To help new teams and partners innovate more effectively, we turned their methods and insights into a curriculum of design and development lessons that we teach to developers in our Mixed Reality Academy (including week-long design workshops we offer to our enterprise partners).

Below is a snapshot of these learnings, part of a larger process we use to help our enterprise partners prepare their teams for mixed reality development. While many of these methods were originally targeted for HoloLens development, ideating and communicating in 3D are critical to the full spectrum of mixed reality experiences.

Thinking spatially during the design process

Any design process or design framework is meant to iterate thinking: To approach a problem broadly, to share ideas with others effectively, to evaluate those ideas and reach a solution. Today, we have well-established design and development methods for building experiences on desktops, phones, and tablets. Teams have clear expectations of what is necessary to iterate an idea and turn it into a product for users.

Often teams are a mix of development, design, research, and management, but all roles can participate in the design process. The barrier to entry to contribute an idea for a mobile app can be as simple as drawing a rectangle for the device’s screen. While sketching boxes and lines for the UI elements, with arrows to indicate motion or interactions, can be enough to establish technical requirements or define potential user behavior.

With mixed reality, the traditional 2D design process begins to break down: sketching in 3D is difficult for most people and using 2D tools, like pen and paper or whiteboards, can often limit ideas to those dimensions. Meanwhile 3D tools, built for gaming or engineering, require a high degree of proficiency to quickly flesh out ideas. The lack of lightweight tools is compounded by the technical uncertainty inherent with new devices, where foundational interaction methods are still being established.
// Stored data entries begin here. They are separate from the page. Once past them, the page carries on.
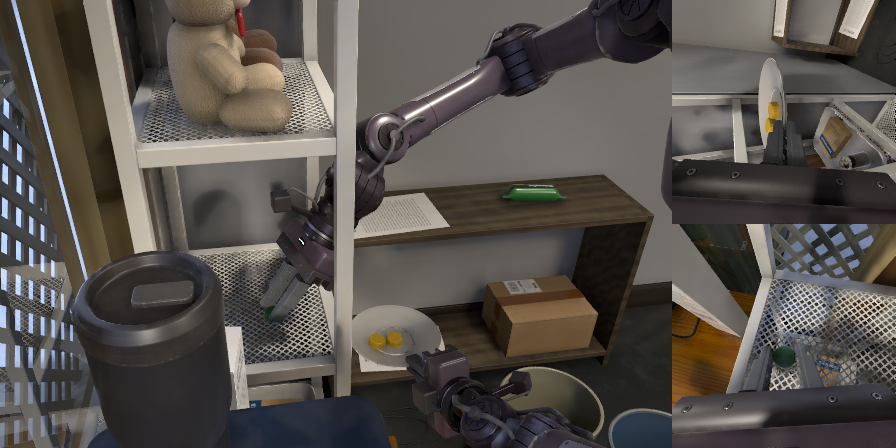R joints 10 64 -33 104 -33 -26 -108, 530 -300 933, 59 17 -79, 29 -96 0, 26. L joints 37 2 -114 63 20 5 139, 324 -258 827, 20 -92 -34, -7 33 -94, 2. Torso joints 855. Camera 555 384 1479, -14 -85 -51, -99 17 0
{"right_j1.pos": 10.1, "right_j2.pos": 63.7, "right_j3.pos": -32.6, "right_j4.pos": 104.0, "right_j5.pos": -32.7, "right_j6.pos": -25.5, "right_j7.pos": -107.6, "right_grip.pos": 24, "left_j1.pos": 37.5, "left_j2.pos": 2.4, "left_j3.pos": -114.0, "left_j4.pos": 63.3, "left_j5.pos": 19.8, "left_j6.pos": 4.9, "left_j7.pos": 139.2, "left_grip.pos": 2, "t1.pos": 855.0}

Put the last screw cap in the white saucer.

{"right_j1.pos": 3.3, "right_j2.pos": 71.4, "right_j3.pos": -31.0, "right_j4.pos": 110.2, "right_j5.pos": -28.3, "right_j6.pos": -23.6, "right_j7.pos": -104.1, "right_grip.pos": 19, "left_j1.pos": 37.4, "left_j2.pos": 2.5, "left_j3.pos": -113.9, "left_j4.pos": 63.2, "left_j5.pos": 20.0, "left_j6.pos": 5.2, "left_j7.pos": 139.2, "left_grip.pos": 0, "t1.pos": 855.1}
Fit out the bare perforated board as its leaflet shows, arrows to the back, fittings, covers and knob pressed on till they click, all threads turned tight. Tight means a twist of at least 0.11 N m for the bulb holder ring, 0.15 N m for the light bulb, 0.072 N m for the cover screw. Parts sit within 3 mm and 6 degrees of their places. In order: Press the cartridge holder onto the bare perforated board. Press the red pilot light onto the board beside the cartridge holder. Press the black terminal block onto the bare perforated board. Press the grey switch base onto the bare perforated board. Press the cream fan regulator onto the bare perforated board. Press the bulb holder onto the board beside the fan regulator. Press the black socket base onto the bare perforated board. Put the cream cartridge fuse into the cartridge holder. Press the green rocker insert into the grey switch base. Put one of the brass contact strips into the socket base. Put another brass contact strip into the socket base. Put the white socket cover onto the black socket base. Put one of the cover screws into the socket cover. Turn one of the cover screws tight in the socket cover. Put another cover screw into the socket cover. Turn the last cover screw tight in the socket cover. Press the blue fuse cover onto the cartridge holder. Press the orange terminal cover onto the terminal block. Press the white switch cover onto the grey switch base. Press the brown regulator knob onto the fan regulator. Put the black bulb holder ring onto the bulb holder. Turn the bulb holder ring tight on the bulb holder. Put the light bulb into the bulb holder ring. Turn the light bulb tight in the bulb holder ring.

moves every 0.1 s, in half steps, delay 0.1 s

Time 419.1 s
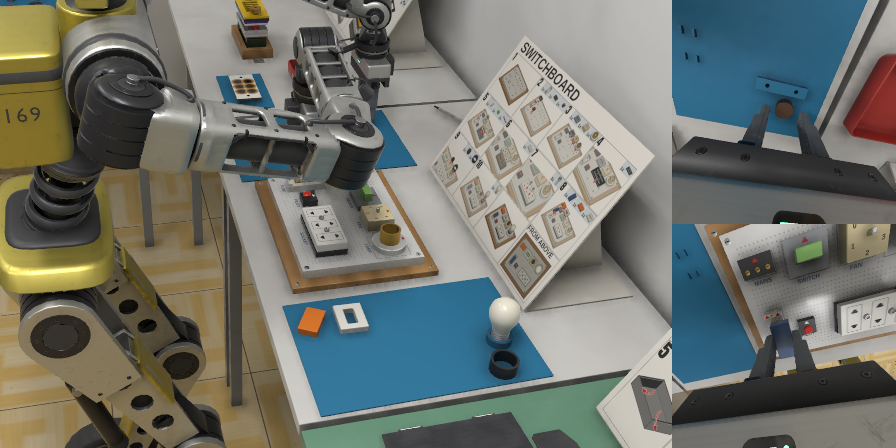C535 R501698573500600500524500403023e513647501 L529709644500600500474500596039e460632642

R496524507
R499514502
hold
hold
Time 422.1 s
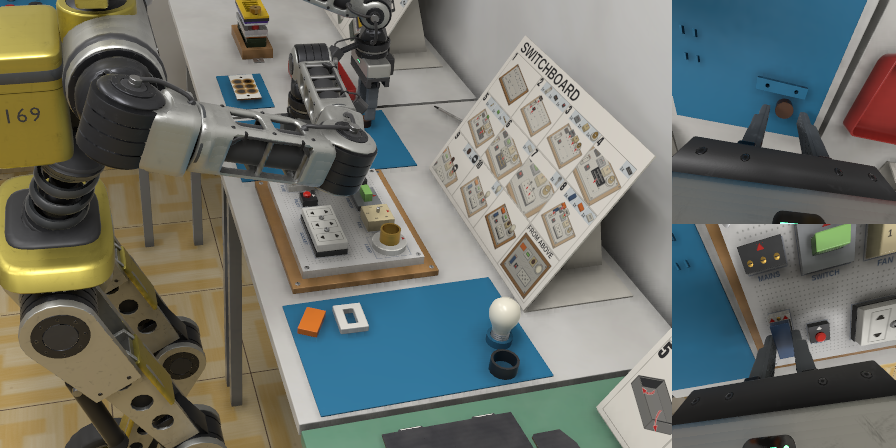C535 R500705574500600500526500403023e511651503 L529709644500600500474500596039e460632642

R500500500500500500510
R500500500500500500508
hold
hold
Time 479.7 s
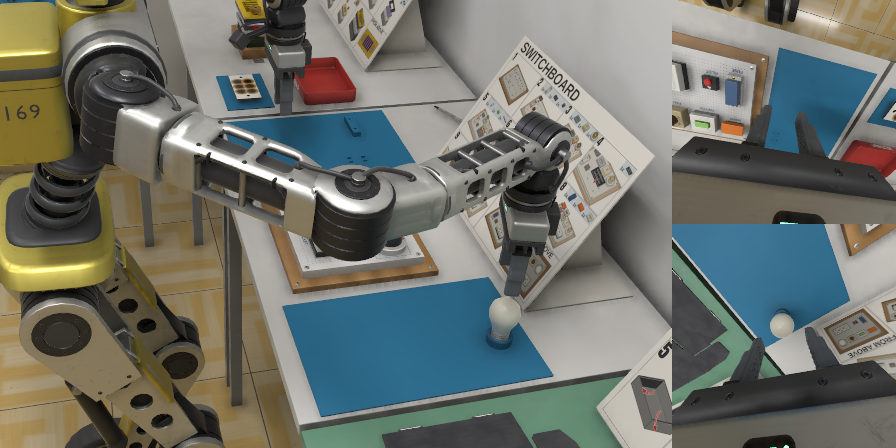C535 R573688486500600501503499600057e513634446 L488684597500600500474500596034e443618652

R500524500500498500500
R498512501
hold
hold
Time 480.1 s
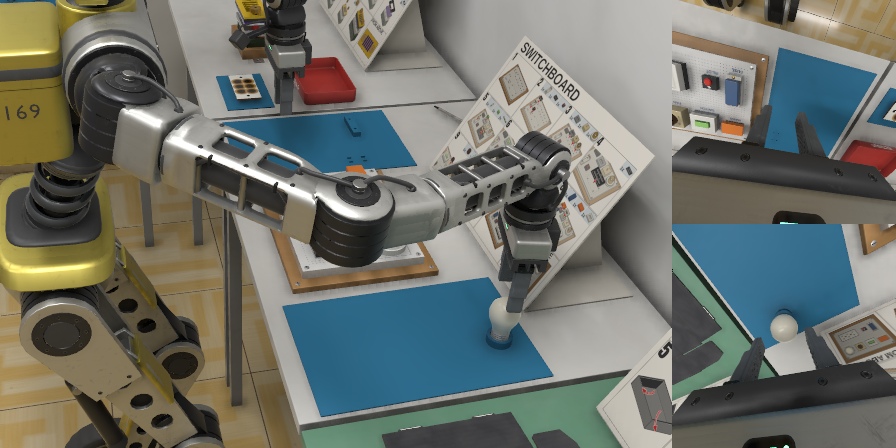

These challenges can potentially limit the design contributions of your team to only those with 3D development backgrounds — drastically reducing the team’s ability to iteration.
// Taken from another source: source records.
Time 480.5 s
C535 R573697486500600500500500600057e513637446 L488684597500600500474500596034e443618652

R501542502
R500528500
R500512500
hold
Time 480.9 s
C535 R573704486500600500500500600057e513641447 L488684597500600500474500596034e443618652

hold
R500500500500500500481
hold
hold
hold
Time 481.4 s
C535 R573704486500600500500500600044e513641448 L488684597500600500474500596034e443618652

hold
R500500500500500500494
Teams from the Mixed Reality Partner Program in our workshop

When we work with external partners, we hear stories of teams ‘waiting for the developer to finish the prototype’ before they can continue with their design process. This often means the rest of the team is blocked in making meaningful progress on the product, overloading the developer to solve both the technical implementation as well as major components of the user experience (as they attempt to put a rough idea into code).

Techniques for expanding the design process

Our teams at Microsoft have a set of techniques to more effectively include their team and quickly iterate through complex design problems. While not a formal process, these techniques are intended to supplement rather than replace your workflow. These methods allow those without specialized 3D skills to offer ideas before diving into the prototyping phase. Different roles and disciplines (not just 3D designers and developers) can be part of the design process, uncovering opportunities and identifying possible challenges that might occur later in development.

Generating ideas with bodystorming

Getting your team to think about events occurring in the real world, beyond the traditional world of 2D devices, is key to developing innovative mixed reality experiences. At Microsoft, we have found the best way to do this is to encourage interaction with physical props in a real-world space. Using simple, cheap crafting materials we build physical props to represent digital objects, user interfaces, and animations in a proposed experience. This technique is called bodystorming and has been a staple of product ideation within industrial design for decades.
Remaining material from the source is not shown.